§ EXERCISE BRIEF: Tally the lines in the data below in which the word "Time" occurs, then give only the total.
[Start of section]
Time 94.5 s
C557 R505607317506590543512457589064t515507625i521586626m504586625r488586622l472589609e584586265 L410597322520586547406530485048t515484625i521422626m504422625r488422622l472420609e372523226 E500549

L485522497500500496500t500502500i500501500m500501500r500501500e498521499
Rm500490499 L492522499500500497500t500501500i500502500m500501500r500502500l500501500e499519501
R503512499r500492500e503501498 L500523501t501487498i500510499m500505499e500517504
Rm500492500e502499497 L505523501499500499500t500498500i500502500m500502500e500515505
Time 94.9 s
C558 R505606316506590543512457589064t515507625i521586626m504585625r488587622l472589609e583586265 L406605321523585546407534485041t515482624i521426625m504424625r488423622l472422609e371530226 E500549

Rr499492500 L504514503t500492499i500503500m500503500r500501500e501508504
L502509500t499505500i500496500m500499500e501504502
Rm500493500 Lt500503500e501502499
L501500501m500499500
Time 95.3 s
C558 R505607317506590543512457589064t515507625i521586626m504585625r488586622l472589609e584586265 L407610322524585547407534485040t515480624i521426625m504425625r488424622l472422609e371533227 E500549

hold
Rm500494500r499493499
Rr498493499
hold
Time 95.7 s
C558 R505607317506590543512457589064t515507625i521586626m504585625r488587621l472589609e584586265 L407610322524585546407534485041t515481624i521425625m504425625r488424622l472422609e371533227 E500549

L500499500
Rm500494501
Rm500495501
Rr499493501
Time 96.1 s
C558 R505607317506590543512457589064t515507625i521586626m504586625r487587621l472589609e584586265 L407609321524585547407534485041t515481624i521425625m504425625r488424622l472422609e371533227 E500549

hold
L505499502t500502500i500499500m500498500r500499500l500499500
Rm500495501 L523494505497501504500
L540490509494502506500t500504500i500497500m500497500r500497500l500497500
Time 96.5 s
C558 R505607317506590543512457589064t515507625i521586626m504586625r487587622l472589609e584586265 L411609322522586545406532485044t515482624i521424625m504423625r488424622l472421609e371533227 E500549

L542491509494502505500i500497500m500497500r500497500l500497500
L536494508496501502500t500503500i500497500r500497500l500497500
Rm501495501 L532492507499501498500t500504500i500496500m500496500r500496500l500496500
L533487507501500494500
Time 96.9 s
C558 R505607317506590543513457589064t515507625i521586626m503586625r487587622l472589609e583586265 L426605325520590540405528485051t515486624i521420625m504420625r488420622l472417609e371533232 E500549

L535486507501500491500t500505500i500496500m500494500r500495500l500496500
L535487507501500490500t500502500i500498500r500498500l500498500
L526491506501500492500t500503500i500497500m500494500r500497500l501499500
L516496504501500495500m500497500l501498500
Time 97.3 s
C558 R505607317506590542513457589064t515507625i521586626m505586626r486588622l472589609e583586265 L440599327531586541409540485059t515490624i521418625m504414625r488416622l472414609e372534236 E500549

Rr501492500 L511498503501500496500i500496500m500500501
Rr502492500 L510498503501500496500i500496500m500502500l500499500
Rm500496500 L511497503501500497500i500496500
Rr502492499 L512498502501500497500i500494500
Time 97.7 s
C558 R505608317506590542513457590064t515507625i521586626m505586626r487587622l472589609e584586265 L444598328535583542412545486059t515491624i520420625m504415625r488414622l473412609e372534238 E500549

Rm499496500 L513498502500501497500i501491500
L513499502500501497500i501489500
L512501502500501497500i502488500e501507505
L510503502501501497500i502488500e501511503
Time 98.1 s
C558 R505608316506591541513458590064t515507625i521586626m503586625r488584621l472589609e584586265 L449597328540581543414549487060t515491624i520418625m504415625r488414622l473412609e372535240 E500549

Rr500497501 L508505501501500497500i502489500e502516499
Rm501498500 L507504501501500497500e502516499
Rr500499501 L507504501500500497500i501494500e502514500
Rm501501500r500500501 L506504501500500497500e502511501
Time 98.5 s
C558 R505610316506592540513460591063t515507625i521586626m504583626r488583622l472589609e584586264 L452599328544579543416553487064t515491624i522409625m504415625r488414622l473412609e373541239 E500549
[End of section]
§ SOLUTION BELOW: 11